Он отправился говорить со своими людьми, и Катон не сводил с него глаз, опасаясь возможной измены. После недолгого прощания Яннис указал Катону и его спутникам на край воды.
— А у тебя нет здесь жены или просто женщины? — спросил Катон, поравнявшись с ним.
— Что тебе до того? — бросил отрывисто Яннис и добавил, передернув плечами: — Ее убила волна.
— Сочувствую. Волна осиротила многих. Именно поэтому я должен добраться до Александрии. И привезти оттуда людей, которые помогут нам восстановить порядок.
— То есть победить рабов, так?
— Получается, что так.
Рыбацкая лодка имела в длину, должно быть, футов двадцать пять, мачта была укреплена чуть впереди середины корпуса. Рулевое весло располагалось сзади у борта, на дне лежала пара весел.
— До Египта доплывет? — усомнился один из людей Катона.

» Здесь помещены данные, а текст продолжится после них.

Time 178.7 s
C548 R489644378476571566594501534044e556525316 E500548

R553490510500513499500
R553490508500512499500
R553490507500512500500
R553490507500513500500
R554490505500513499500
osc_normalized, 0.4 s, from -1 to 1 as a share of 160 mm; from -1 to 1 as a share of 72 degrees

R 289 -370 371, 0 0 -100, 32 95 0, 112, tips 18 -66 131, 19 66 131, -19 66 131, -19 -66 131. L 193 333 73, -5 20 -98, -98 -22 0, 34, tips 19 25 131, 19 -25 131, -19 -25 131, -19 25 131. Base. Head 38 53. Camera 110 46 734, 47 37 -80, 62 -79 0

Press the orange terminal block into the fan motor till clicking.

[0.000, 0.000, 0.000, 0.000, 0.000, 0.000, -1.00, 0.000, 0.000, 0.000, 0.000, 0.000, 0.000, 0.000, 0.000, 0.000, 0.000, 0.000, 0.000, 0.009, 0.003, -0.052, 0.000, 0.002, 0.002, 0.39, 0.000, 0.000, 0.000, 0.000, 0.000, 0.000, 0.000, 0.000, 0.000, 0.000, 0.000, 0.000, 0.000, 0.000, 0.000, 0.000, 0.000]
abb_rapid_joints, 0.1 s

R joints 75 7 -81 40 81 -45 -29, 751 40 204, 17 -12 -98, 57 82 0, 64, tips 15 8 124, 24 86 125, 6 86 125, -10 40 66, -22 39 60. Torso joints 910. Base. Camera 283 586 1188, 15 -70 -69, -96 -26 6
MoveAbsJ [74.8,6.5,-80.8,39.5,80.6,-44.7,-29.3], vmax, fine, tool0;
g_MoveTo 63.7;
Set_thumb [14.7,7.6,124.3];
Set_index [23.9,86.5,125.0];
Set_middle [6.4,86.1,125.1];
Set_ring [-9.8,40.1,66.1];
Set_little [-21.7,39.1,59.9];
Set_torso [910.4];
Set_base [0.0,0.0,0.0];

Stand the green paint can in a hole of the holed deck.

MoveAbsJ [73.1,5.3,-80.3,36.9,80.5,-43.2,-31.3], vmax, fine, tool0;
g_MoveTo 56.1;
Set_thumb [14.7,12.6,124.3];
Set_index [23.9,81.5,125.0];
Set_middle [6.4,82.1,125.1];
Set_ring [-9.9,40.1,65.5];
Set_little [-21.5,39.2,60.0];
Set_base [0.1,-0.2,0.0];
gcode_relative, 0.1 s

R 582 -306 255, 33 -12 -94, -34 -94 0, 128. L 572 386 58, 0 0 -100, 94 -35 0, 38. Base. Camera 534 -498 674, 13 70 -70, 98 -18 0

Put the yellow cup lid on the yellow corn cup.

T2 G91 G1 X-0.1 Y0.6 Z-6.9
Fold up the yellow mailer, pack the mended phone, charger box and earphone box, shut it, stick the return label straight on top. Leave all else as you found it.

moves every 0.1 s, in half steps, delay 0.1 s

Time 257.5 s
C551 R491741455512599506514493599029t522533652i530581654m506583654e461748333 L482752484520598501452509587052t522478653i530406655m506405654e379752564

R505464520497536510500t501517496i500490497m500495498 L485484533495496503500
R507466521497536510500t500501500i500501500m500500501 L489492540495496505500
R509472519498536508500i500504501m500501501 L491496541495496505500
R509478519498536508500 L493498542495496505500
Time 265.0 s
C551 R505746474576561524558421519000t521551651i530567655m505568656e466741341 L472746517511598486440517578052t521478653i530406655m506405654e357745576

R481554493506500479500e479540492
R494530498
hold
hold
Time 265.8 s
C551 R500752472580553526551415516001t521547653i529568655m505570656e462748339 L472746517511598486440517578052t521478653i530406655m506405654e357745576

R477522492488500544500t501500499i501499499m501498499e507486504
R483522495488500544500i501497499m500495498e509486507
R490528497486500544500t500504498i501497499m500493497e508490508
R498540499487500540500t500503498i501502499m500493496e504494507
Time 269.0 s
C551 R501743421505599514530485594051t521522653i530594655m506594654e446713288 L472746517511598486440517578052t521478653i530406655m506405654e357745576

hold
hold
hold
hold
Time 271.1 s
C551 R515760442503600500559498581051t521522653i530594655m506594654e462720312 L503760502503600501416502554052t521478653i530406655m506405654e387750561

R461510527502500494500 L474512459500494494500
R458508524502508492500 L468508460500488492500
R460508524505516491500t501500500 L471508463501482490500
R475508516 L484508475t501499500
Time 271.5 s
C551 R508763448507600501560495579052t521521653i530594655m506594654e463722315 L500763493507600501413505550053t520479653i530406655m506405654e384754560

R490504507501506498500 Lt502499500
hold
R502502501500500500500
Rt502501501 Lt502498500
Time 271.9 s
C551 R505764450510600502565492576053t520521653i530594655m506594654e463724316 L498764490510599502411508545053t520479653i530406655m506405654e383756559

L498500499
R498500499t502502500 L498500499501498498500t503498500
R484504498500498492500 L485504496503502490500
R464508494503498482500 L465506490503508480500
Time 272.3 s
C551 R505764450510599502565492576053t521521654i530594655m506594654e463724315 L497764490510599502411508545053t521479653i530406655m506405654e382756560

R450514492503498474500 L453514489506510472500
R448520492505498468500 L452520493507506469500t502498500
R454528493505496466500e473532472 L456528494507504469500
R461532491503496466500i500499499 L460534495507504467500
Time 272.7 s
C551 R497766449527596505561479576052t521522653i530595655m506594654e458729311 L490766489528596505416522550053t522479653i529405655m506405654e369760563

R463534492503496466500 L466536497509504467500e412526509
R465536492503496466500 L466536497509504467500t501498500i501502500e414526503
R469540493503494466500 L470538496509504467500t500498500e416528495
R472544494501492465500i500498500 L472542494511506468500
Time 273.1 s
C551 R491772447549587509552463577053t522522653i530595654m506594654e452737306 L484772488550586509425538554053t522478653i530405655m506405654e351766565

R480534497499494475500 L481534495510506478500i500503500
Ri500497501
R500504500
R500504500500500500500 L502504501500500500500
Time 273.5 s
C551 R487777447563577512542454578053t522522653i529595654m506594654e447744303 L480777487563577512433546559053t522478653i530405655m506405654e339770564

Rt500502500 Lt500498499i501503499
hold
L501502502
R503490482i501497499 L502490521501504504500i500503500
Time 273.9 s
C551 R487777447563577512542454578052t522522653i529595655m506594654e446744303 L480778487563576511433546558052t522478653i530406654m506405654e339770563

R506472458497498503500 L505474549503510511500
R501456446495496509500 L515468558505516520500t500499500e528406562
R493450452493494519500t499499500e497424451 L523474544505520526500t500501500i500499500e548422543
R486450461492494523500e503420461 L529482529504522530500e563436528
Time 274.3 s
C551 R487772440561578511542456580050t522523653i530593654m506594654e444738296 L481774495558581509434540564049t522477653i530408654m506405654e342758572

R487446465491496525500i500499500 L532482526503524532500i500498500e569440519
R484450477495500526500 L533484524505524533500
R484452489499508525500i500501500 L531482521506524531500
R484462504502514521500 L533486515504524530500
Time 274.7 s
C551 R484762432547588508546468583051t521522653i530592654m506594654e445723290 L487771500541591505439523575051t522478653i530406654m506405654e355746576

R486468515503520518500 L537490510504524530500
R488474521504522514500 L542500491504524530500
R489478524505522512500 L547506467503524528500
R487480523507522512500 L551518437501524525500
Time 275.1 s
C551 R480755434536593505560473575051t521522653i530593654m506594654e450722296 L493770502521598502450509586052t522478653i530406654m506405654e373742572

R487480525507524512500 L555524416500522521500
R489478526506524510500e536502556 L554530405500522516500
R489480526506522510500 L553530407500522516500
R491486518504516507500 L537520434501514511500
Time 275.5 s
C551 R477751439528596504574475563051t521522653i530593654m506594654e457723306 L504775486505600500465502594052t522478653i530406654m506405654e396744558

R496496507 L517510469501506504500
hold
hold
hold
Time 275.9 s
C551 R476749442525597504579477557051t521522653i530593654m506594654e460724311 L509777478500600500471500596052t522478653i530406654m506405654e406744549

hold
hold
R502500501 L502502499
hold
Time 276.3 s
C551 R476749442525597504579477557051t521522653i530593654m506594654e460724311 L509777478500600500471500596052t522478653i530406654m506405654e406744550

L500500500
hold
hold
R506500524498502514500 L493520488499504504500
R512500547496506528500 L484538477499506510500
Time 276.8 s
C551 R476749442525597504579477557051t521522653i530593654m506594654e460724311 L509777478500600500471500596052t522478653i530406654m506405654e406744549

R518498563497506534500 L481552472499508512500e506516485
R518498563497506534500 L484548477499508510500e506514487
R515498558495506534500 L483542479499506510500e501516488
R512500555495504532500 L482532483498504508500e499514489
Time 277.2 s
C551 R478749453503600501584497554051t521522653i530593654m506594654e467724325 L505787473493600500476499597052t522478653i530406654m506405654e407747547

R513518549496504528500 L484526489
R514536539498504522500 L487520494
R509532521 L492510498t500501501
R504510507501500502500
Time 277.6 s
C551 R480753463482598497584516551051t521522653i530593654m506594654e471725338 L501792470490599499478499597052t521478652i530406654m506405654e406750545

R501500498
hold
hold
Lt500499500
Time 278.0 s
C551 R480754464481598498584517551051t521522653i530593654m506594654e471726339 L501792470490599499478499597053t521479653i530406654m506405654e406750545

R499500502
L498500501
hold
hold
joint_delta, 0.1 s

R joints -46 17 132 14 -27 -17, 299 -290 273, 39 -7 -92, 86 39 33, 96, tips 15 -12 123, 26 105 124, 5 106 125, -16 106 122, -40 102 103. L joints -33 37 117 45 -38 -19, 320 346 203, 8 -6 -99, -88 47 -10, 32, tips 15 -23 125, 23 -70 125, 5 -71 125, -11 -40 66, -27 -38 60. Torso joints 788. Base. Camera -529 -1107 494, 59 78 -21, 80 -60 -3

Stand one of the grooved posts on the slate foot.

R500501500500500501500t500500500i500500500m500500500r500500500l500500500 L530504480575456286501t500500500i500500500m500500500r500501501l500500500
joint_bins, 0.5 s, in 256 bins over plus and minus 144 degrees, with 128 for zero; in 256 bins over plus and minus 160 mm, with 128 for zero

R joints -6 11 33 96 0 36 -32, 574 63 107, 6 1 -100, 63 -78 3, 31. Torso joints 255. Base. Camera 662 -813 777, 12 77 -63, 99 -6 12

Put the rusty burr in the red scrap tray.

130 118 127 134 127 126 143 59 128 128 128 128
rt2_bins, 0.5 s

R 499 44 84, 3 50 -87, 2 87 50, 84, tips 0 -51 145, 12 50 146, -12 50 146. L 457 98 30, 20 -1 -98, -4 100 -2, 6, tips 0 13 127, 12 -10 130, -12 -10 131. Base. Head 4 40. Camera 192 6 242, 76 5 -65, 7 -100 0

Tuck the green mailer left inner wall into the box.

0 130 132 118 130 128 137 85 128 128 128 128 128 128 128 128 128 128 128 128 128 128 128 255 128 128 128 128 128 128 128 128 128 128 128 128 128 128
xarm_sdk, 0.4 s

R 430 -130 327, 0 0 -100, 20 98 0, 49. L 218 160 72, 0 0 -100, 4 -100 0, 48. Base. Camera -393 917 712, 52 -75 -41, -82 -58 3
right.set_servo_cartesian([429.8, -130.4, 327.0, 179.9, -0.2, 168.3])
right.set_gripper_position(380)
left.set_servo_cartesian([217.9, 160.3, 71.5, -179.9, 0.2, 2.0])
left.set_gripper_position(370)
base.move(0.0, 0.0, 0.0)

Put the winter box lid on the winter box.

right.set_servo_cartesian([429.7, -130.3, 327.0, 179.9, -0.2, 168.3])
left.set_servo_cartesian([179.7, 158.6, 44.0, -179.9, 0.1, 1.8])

— Не хуже, чем любое другое суденышко, — ответил Яннис, поворачиваясь к своим людям, принесшим из деревни меха с водой и связки вяленой рыбы. Скромные эти припасы они поместили в ящики по обе стороны мачты, затем Яннис повернулся к Катону: — Полезайте.
Римляне забрались в лодку и тут же уселись, когда Яннис выкрикнул приказ. Рыбаки столкнули лодку на спокойные воды бухты, зайдя в воду по грудь. Яннис перевалился через борт и показал на весла.
— По одному человеку на весло; вставляйте между этими колышками. Вот так.
Вставив весла на места, солдаты неловко выгребли к входу в бухту, а Яннис сел на корму, взяв рукоять рулевого весла. Оглянувшись, Катон увидел, что рыбаки остались стоять на берегу, провожая в море свою последнюю лодку. Владевшие ими уныние и отчаяние, казалось, можно было потрогать рукой. Внезапный толчок под килем заставил Катона вцепиться в борт.
Яннис расхохотался:
— Это еще не волна, трибун. Подожди, пока мы выйдем в открытое море. Тогда узнаешь, что почем.
Катон заставил себя выпустить борт из рук и сел, глядя вперед, за спины своих людей, выводивших рыбацкую лодку из бухты. Как только они оказались на открытой воде, небольшая лодочка начала взлетать и опускаться вместе с волной, отчего Катон нервно глотнул, пытаясь при этом сохранить непринужденное выражение на лице. Когда суша осталась позади, Яннис приказал солдатам перестать грести и сложить весла на дне лодки. Он развязал узлы, крепившие парус к рее, и поднял ее на мачте. Как только парус оказался на месте, ветер наполнил его, и лодка рванулась вперед, прочь от берега.
— И сколько нам придется плыть до Александрии? — спросил Катон.
Яннис задумался, хмуря брови.
— Ну, дня три до берега Африки, а потом еще три дня вдоль берега, если ветер останется благоприятным.
— Шесть дней, — безрадостно повторил Катон. Им предстояло провести шесть дней втиснутыми в утлую лодчонку, в которой оставались свободными едва ли два фута свободного пространства. Пугала его и вода, не знавшая покоя за бортами. Даже короткое плаванье на «Горе» заставляло его волноваться, а перспектива остаться наедине с морем в открытой лодке вселяла уже откровенный ужас. Однако уклониться было невозможно. Жизни Макрона, Юлии и всех остальных зависели от того, доберется ли он до Александрии.
Он еще несколько раз оглядывался на землю, гадая, доведется ли ему еще раз увидеть своих друзей.